New university studies track high costs of discriminatory housing
By Charlene Crowell, Communications Deputy Director with the Center for Responsible Lending
In recent years, the spate of homicides linked to questionable uses of deadly weapons and/or force, have prompted many activist organizations to call for racial reparations. From Trayvon Martin’s death in Florida, to Michael Brown’s in Missouri, Eric Garner’s in New York and many other deaths — a chorus of calls for reparations has mounted, even attracting interest among presidential candidates.
While no amount of money could ever compensate for the loss of Black lives to violent deaths, a growing body of research is delving into the underlying causes for high poverty, low academic performance and — lost wealth. Public policy institutes as well as university-based research from the University of California at Berkeley and Duke University are connecting America’s racial wealth gap to remaining discriminatory policies and predatory lending.
This unfortunate combination has plagued Black America over multiple decades. And a large part of that financial exploitation is due to more than 70 years of documented discriminatory housing.
The Road Not Taken: Housing and Criminal Justice 50 Years After the Kerner Commission Report, returns to the findings of the now-famous report commissioned by President Lyndon Johnson. In the summer of 1967, over 150 race-related riots occurred. After reviewing the 1968 report’s recommendations and comparing them to how few were ever enacted, the Haas Institute tracks the consequences of recommendations that were either ignored, diluted, or in a few cases pursued. Published by Berkeley’s Haas Institute for Fair and Inclusive Communities, it weaves connections between education, housing, criminal justice – or the lack thereof.
“Although in some respects racial equality has improved in the intervening years,” states the report, “in other respects today’s Black citizens remain sharply disadvantaged in the criminal justice system, as well as in neighborhood resources, employment, and education, in ways that seem barely distinguishable from those of 1968.”
In 1968, the Kerner Commission report found that in cities where riots occurred, nearly 40% of non-white residents lived in housing that was substandard, sometimes without full plumbing. Further, because Black families were not allowed to live wherever they could afford, financial exploitation occurred whether families were renting or buying a home.
As many banks and insurance companies redlined Black neighborhoods, access to federally-insured mortgages were extremely limited. At the same time, few banks loaned mortgages to Blacks either. This lack of access to credit created a ripe market for investors to sell or rent properties to Black families, usually in need of multiple needed repairs. Even so, the costs of these homes came at highly inflated prices.
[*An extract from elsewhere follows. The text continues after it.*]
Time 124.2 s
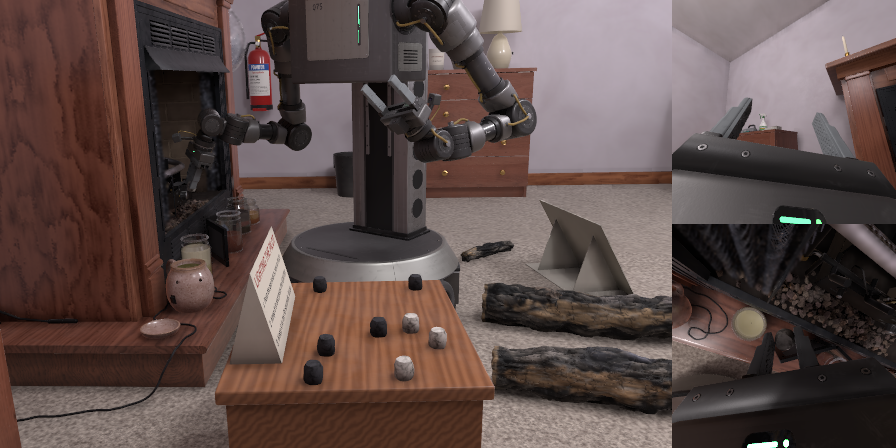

In nearly all instances, home sales purchased “on contract” came with high down payments and higher interest rates than those in the general market. The result for many of these families was an eventual inability to make both the repairs and the high monthly cost of the contract. One late or missed payment led to evictions that again further drained dollars from consumers due to a lack of home equity. For the absentee owner, however, the property was free to sell again, as another round of predatory lending. As the exploitive costs continued, the only difference in a subsequent sale would be a home in even worse physical condition.
The Plunder of Black Wealth in Chicago: New Findings on the Lasting Toll of Predatory Housing Contracts, also published this May, substantiates recent calls for reparations, as it focuses on predatory housing contracts in Illinois’ largest city. Published by Duke University’s Samuel DuBois Cook Center on Social Equity, this report analyzed over 50,000 documents of contract home sales on the Windy City’s South and West Sides and found disturbing costs of discriminatory housing in one of the nation’s largest cities, as well as one of the largest Black population centers in the nation. Among its key findings:
- During the 1950s and 1960s, 75-95% of Black families bought homes on contract;
- These families paid an average contract price that was 84% more than the homes were worth;
- Consumers purchasing these homes paid an additional $587 each month above the home’s fair market value;
- Lost Black Chicago wealth, due to this predatory lending ranged between $3.2-$4 billion.
“The curse of contract sales still reverberates through Chicago’s Black neighborhoods (and their urban counterparts nationwide,” states the Duke report, “and helps explain the vast wealth divide between Blacks and Whites.”
Now fast forward to the additional $2.2 trillion of lost wealth associated with the spillover costs from the foreclosure crisis of 2007-2012. During these years, 12.5 million homes went into foreclosure. Black consumers were often targeted for high-cost, unsustainable mortgages even when they qualified for cheaper ones. With mortgage characteristics like prepayment penalties and low teaser interest rates that later ballooned to frequent and eventually unaffordable adjustable interest rates, a second and even worse housing financial exploitation occurred.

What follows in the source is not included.